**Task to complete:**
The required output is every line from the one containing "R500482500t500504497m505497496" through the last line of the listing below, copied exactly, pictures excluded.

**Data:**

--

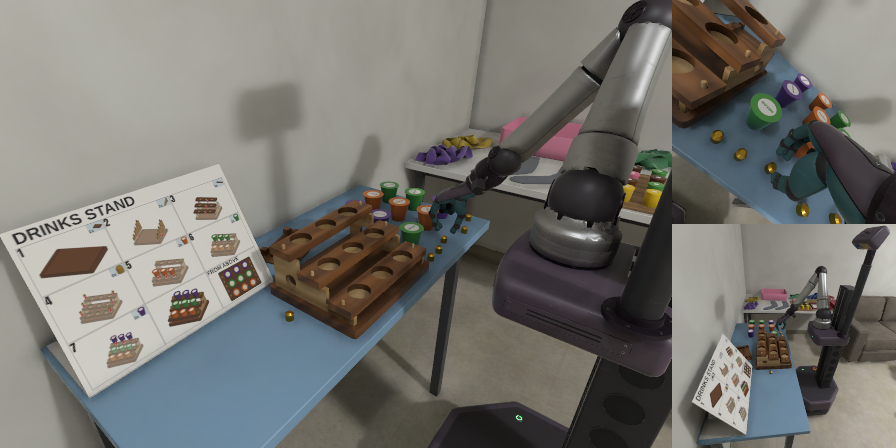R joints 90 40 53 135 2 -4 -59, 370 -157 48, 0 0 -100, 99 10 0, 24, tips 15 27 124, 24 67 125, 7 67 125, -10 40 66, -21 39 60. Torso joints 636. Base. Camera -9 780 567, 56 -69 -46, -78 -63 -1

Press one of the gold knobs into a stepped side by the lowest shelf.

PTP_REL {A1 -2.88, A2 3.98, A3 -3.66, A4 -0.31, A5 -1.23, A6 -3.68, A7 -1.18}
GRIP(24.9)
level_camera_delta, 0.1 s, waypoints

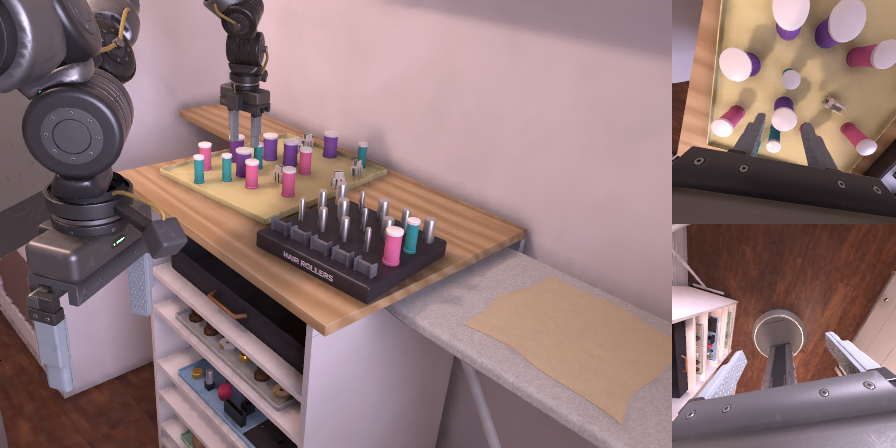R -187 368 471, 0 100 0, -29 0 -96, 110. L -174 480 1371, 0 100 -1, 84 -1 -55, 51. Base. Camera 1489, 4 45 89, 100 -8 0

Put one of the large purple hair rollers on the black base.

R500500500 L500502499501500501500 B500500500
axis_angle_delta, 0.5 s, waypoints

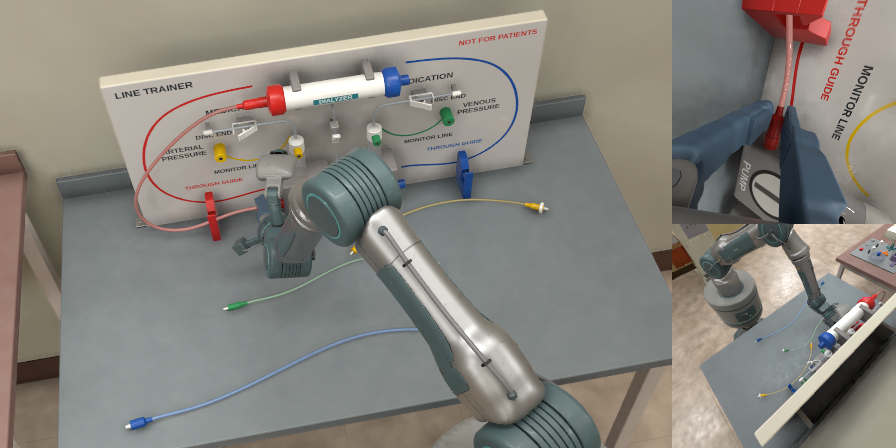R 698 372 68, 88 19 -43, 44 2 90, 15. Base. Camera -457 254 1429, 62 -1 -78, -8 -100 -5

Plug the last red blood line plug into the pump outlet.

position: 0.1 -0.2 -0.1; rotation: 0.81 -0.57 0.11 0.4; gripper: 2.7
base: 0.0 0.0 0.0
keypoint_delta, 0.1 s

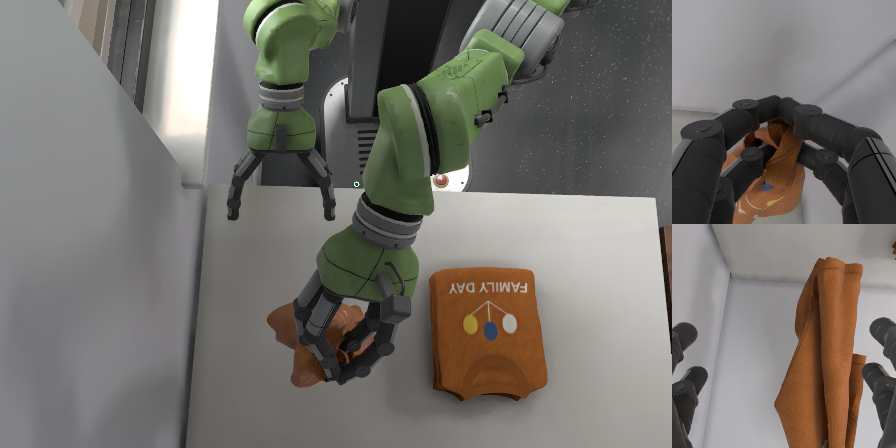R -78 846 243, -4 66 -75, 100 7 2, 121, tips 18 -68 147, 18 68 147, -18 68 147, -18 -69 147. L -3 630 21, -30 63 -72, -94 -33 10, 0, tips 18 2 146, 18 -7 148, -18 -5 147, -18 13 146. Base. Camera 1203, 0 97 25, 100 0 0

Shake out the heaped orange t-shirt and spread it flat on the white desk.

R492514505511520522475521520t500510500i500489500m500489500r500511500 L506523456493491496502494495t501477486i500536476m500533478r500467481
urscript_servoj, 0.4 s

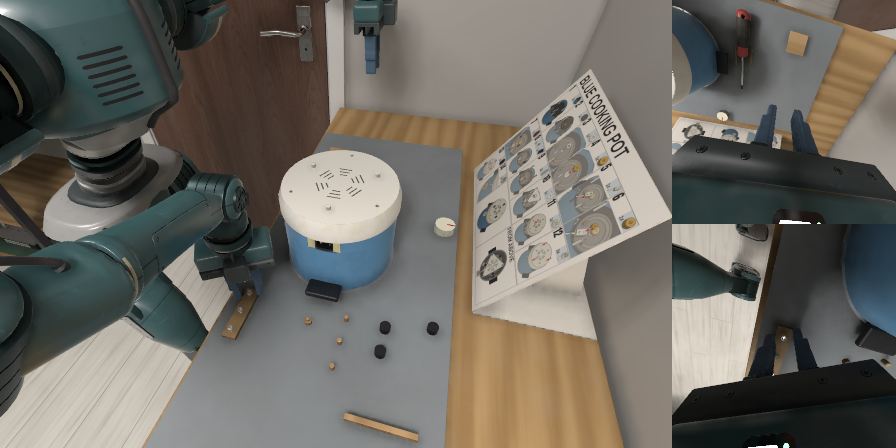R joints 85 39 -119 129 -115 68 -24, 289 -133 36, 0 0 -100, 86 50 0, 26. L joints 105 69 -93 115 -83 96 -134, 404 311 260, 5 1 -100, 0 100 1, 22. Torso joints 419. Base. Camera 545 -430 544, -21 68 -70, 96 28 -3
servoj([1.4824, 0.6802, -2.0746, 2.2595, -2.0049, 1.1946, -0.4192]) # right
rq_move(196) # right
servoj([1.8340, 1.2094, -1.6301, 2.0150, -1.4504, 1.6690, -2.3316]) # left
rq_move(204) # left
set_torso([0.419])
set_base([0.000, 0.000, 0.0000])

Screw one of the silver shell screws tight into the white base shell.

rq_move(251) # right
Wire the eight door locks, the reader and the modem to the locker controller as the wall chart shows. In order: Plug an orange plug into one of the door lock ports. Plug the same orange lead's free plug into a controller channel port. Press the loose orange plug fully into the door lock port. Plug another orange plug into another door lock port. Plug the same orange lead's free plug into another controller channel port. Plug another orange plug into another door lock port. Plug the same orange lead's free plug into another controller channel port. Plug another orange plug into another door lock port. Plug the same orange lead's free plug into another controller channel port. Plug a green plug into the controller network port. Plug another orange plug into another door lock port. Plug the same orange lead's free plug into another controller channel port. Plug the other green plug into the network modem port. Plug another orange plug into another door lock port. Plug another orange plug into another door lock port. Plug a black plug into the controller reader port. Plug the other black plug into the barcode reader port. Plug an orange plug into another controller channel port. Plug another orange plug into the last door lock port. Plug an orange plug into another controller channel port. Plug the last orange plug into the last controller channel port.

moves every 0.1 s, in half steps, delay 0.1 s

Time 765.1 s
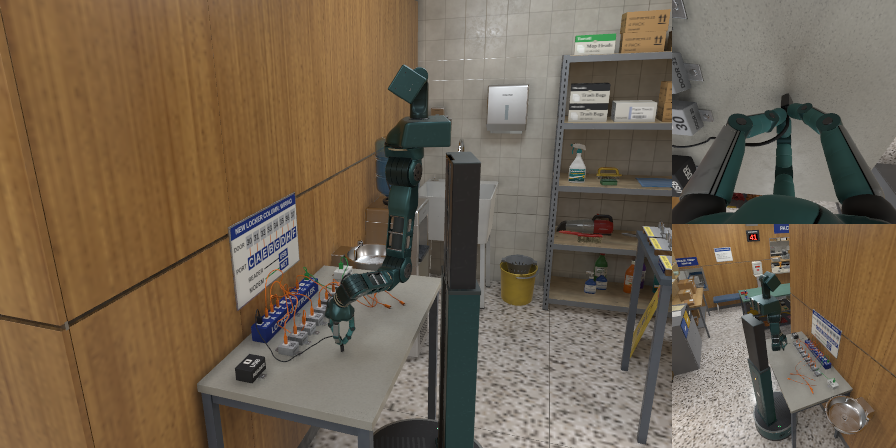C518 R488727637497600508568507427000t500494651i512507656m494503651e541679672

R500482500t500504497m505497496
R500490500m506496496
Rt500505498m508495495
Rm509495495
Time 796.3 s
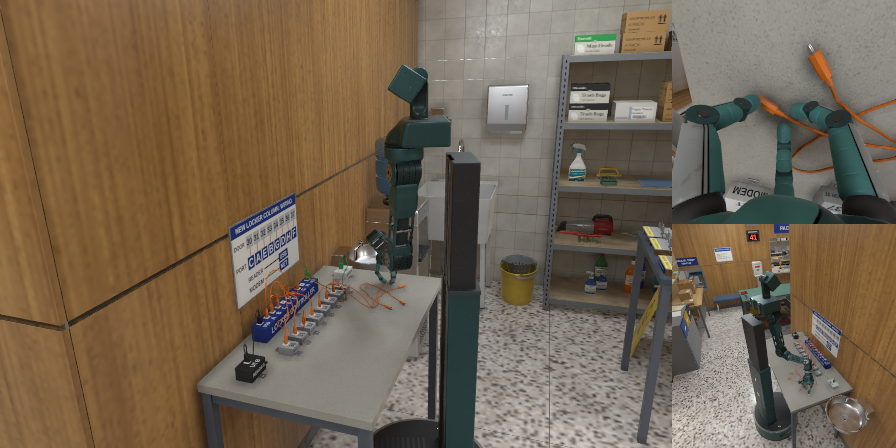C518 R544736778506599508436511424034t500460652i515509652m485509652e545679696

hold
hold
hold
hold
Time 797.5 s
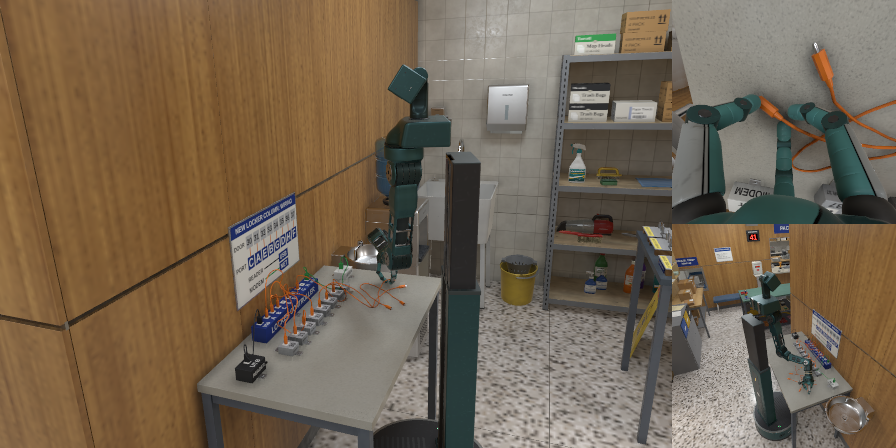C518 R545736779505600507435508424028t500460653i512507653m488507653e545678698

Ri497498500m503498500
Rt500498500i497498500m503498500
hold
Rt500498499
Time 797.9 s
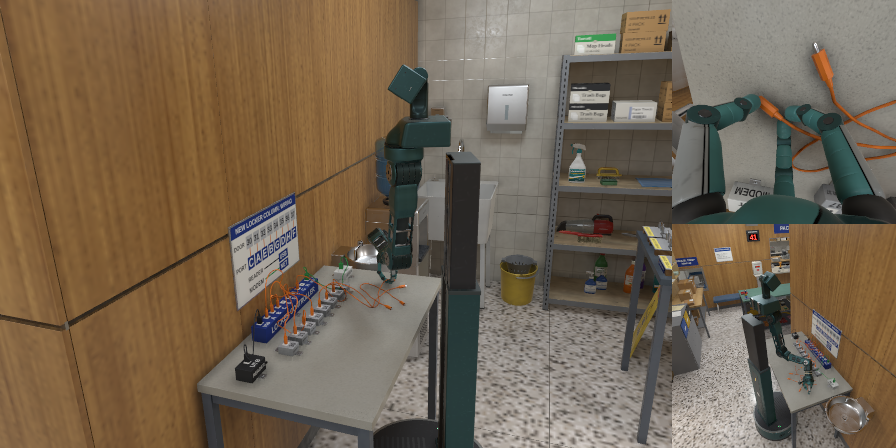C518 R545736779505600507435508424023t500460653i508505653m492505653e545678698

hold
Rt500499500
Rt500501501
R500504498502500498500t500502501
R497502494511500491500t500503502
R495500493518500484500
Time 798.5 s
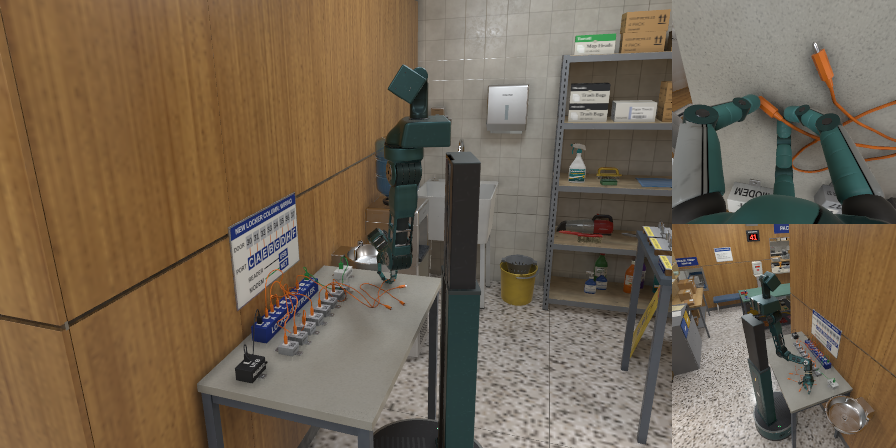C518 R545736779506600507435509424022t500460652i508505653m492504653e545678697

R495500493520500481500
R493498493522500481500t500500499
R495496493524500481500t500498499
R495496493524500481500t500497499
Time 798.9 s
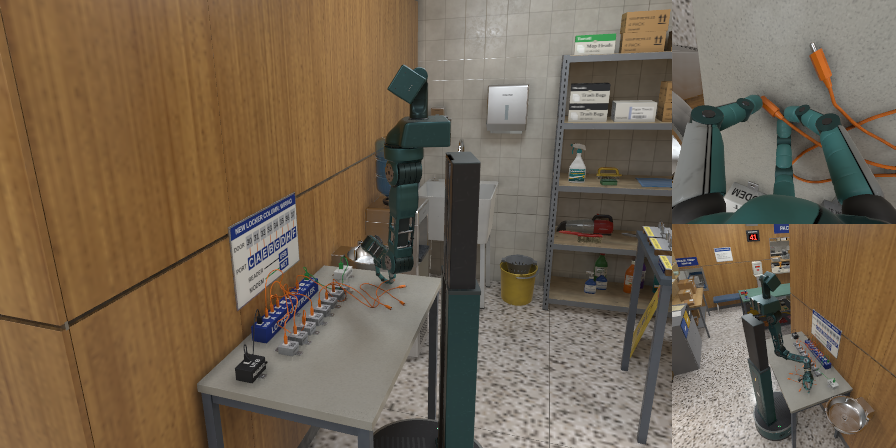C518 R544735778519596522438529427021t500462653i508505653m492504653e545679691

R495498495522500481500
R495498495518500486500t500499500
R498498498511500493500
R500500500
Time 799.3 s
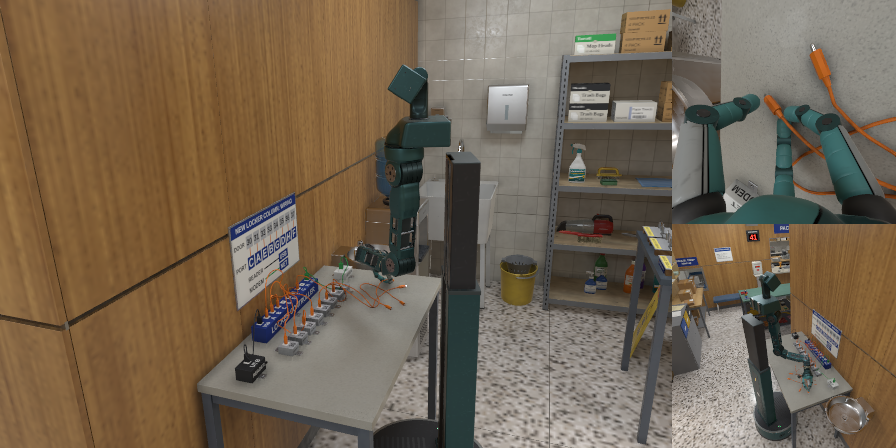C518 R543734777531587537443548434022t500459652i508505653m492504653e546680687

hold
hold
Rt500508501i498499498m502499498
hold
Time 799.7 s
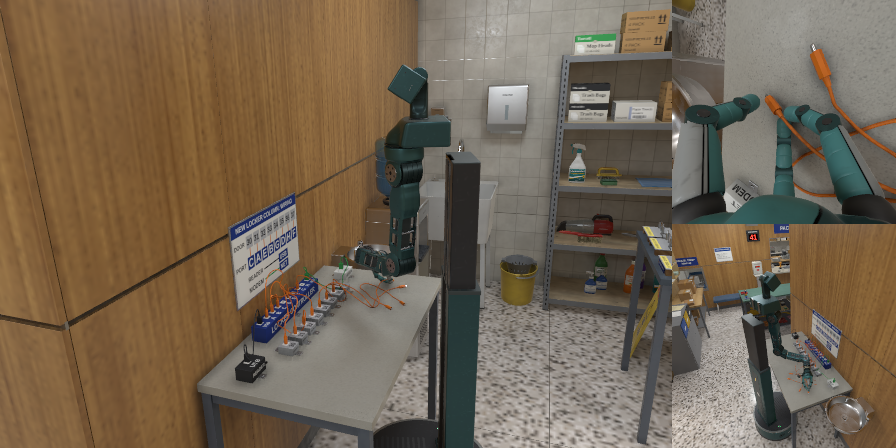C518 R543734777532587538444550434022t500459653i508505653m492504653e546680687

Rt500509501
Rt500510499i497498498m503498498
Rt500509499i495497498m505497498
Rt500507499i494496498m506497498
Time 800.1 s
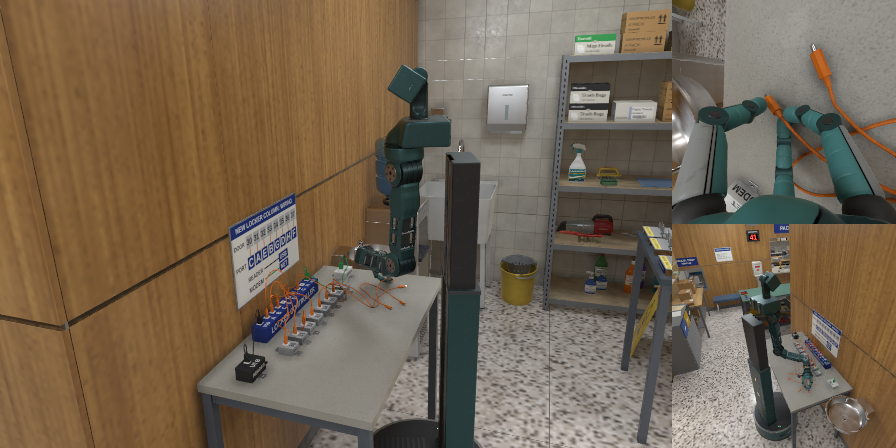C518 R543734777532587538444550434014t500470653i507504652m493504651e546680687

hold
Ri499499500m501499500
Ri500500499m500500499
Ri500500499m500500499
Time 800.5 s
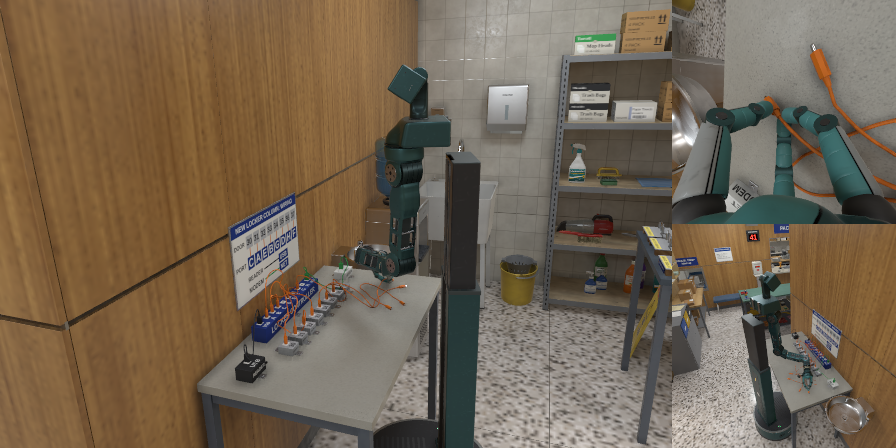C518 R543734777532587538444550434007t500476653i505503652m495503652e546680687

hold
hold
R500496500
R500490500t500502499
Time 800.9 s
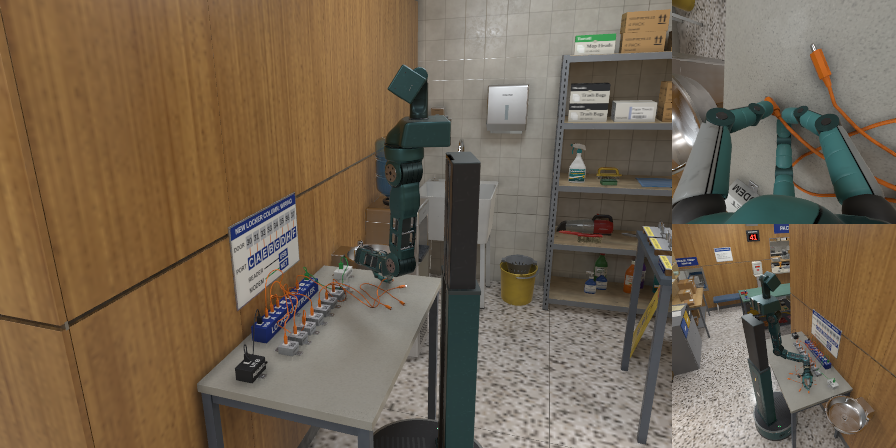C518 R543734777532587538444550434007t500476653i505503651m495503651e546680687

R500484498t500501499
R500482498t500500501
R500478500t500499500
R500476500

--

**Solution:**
R500482500t500504497m505497496
R500490500m506496496
Rt500505498m508495495
Rm509495495
Time 796.3 s
C518 R544736778506599508436511424034t500460652i515509652m485509652e545679696

hold
hold
hold
hold
Time 797.5 s
C518 R545736779505600507435508424028t500460653i512507653m488507653e545678698

Ri497498500m503498500
Rt500498500i497498500m503498500
hold
Rt500498499
Time 797.9 s
C518 R545736779505600507435508424023t500460653i508505653m492505653e545678698

hold
Rt500499500
Rt500501501
R500504498502500498500t500502501
R497502494511500491500t500503502
R495500493518500484500
Time 798.5 s
C518 R545736779506600507435509424022t500460652i508505653m492504653e545678697

R495500493520500481500
R493498493522500481500t500500499
R495496493524500481500t500498499
R495496493524500481500t500497499
Time 798.9 s
C518 R544735778519596522438529427021t500462653i508505653m492504653e545679691

R495498495522500481500
R495498495518500486500t500499500
R498498498511500493500
R500500500
Time 799.3 s
C518 R543734777531587537443548434022t500459652i508505653m492504653e546680687

hold
hold
Rt500508501i498499498m502499498
hold
Time 799.7 s
C518 R543734777532587538444550434022t500459653i508505653m492504653e546680687

Rt500509501
Rt500510499i497498498m503498498
Rt500509499i495497498m505497498
Rt500507499i494496498m506497498
Time 800.1 s
C518 R543734777532587538444550434014t500470653i507504652m493504651e546680687

hold
Ri499499500m501499500
Ri500500499m500500499
Ri500500499m500500499
Time 800.5 s
C518 R543734777532587538444550434007t500476653i505503652m495503652e546680687

hold
hold
R500496500
R500490500t500502499
Time 800.9 s
C518 R543734777532587538444550434007t500476653i505503651m495503651e546680687

R500484498t500501499
R500482498t500500501
R500478500t500499500
R500476500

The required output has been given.